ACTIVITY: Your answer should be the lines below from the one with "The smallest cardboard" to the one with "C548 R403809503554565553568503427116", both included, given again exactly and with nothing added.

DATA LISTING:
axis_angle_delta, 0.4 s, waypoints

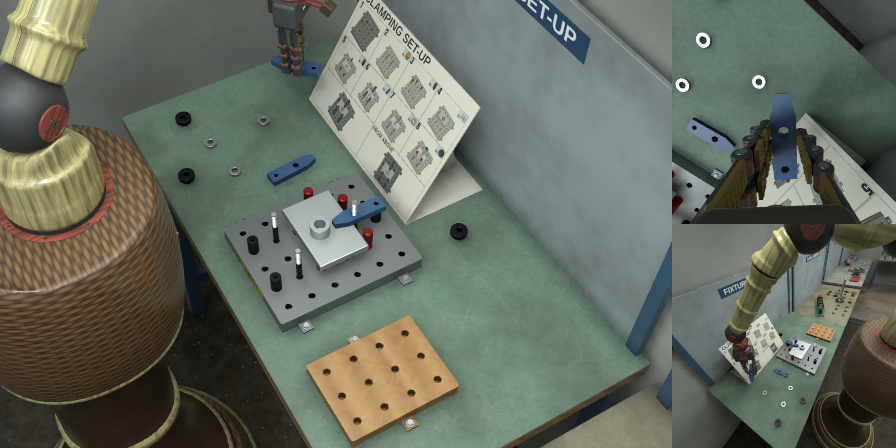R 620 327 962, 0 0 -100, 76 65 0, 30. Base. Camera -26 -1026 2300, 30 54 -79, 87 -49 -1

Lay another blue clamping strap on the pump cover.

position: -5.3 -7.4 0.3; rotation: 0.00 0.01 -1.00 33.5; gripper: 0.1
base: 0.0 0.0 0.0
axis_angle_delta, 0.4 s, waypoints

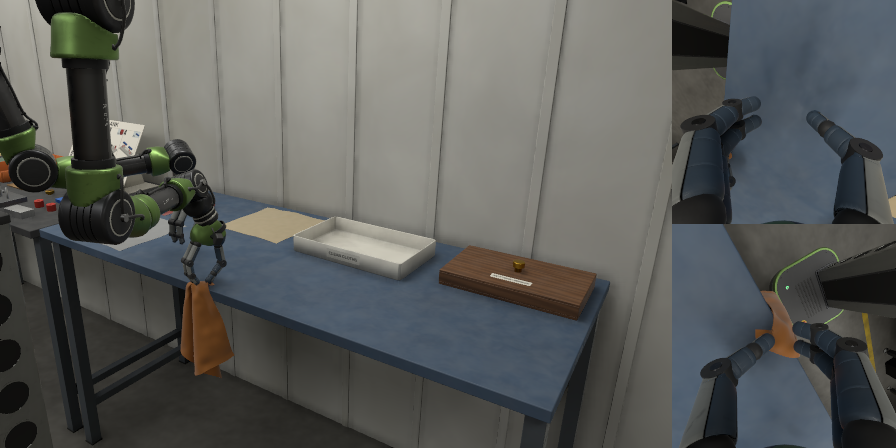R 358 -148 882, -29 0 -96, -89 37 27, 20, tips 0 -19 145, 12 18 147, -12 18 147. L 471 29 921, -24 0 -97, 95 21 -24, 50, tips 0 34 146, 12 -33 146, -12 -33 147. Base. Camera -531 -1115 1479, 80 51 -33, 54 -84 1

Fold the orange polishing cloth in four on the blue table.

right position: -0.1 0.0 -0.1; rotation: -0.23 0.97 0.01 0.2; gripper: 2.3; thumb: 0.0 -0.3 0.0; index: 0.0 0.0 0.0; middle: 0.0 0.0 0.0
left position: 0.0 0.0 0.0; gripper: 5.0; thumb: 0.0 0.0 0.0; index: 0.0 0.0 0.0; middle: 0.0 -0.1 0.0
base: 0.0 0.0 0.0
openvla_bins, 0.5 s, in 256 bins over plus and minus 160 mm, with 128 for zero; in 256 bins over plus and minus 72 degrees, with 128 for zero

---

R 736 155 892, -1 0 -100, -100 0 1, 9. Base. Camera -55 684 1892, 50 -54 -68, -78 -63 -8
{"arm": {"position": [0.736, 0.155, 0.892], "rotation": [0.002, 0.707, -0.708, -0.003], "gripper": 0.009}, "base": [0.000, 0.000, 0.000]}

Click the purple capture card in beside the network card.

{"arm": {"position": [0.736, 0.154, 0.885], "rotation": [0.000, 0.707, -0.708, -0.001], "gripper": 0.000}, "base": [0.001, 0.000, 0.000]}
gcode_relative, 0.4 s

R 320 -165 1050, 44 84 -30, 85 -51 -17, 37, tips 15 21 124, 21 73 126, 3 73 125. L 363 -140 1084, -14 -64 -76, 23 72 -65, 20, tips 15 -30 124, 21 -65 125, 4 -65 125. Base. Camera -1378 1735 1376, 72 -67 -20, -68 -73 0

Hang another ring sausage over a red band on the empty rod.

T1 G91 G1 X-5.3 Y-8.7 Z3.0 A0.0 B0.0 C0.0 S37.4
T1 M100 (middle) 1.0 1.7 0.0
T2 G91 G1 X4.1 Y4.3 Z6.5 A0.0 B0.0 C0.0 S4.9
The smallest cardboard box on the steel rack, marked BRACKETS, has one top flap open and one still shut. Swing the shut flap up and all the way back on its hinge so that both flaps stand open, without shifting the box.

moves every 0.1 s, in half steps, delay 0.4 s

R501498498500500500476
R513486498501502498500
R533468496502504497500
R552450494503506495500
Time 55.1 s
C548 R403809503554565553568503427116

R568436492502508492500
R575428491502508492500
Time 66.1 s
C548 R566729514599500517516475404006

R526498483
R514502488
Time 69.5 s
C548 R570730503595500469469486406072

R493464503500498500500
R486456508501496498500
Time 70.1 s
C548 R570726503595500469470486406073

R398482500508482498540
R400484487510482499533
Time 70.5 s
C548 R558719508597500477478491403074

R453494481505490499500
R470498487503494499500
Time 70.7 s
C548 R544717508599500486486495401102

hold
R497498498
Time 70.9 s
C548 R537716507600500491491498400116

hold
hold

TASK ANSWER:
The smallest cardboard box on the steel rack, marked BRACKETS, has one top flap open and one still shut. Swing the shut flap up and all the way back on its hinge so that both flaps stand open, without shifting the box.

moves every 0.1 s, in half steps, delay 0.4 s

R501498498500500500476
R513486498501502498500
R533468496502504497500
R552450494503506495500
Time 55.1 s
C548 R403809503554565553568503427116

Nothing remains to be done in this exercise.